Jon’s piano setup is pretty straightforward, notes Mengy. “We use three DPA 4099 with magnetic clips. These have also been my go-to for mixing piano over the past decade. Very balanced and very flexible to mount anywhere. I try to make things as easy and convenient as possible for our team without sacrificing quality. One thing I’m looking forward to in the future is to use the MIDI option on our Steinway. That will not only give us a digital piano option that we can blend in if we choose, but it will also give us the ability to use the digital piano channel signal as a key input into our noise gates on our live microphones inside the piano. The moment Jon stops playing, it will trigger our gate to close, thus cleaning up all that signal everywhere in the house and onstage. It will definitely be a game-changer when this is implemented.”
Mengy says they have always used a Shure Axient AD2 handheld mic and have been pretty married to a Shure KSM9 capsule throughout the past year up until the Grammys. “Our friend John Eley turned us on to the sE Electronics V7 MC1X capsule, and we have been using those ever since. My default will always be a KSM9, but I have definitely been liking the overall intimacy of the sE. But it all depends on the show. I feel the KSM9 wins in a piano and mic or trio performance. However, with 66 other inputs on stage, the sE is handling very well with the full band.”
Batiste is currently on a set of Minnesota’s locally grown Alclair IEMs. “He just got two fresh sets of Alclair’s Electro 6 drivers. I’ve been on Alclair RSM models which have been my favorite up until I recently upgraded to the Electros myself. They feel the exact same as the RSM sonically, but they just have a little extra thump in the butt. Our entire team is on Alclair, and it’s been nothing but smiles all around.”

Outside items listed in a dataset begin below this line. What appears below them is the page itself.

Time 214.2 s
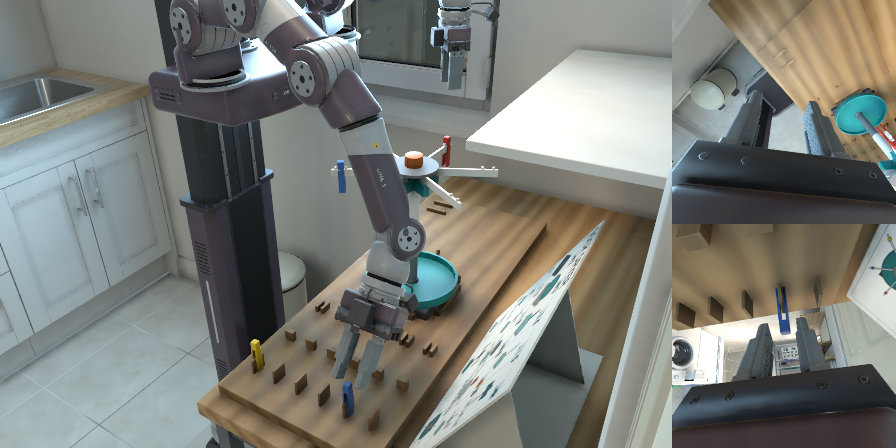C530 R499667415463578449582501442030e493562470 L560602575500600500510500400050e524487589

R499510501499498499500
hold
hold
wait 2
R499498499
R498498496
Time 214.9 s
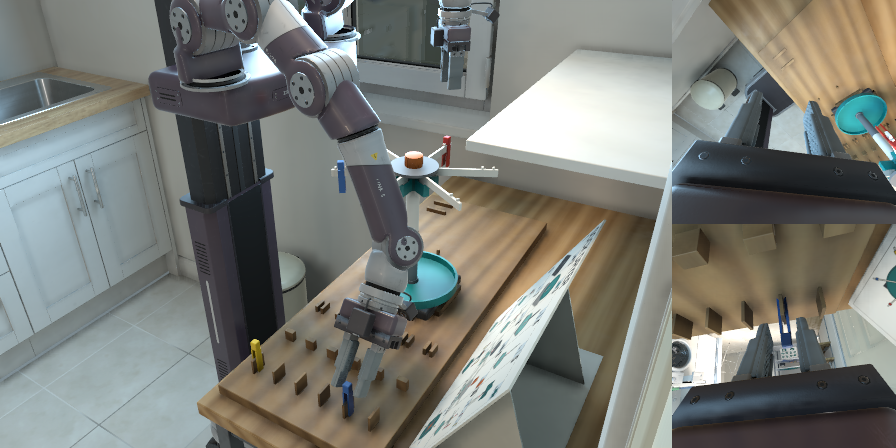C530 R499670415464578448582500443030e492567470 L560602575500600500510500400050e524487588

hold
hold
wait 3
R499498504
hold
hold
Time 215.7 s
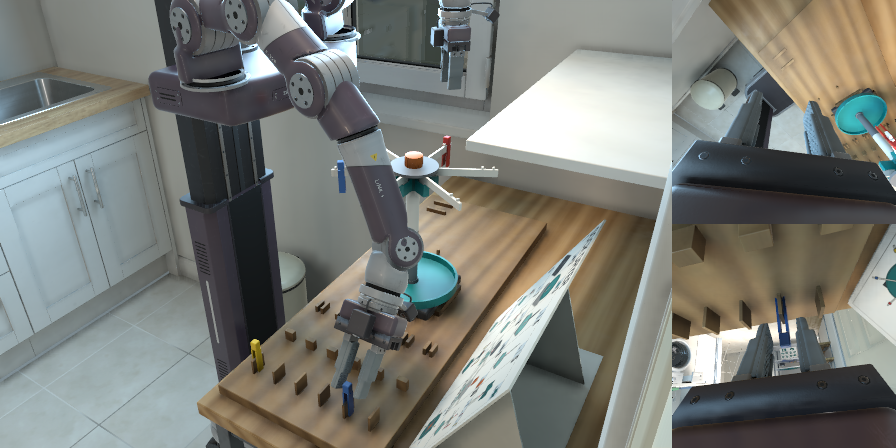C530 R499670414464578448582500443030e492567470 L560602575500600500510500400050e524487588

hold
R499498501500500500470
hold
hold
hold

The gig can dictate what console Mengy is using, but almost 98% of the time, all his processing is done on the console. “I absolutely hate when gear fails. I try to minimize that. I can’t tell you how many times a plug-in server has failed or some piece of outboard gear has failed. Don’t get me wrong; I absolutely love the gear out there, and there are so many pieces I wish I had, but at the same time I love my job and I want to keep it that way. Regarding processing, I always have a slap delay on Jon’s vocal. On his song ‘Cry,’ that is the exact tone I go for as a starting point of pure vibe. I then have a Galactic Reverb plug-in cued up for his vocal and harmonica chain, especially for his song ‘Calling Your Name.’ Some people have said my mixes are too clean but powerful at the same time. I try to make everybody’s ears hit as hard as possible, like a train hitting you in the chest, but making you dance and get funky all at the same time. Our show is one-of-a-kind, and I try to make the musicians as comfortable as possible so their art can come through at its purest, rather than them thinking about what needs to change in the mix. That said, I tend to keep everything in the console, so when we move from venue to venue or vendor to vendor, I know exactly what I’m getting.”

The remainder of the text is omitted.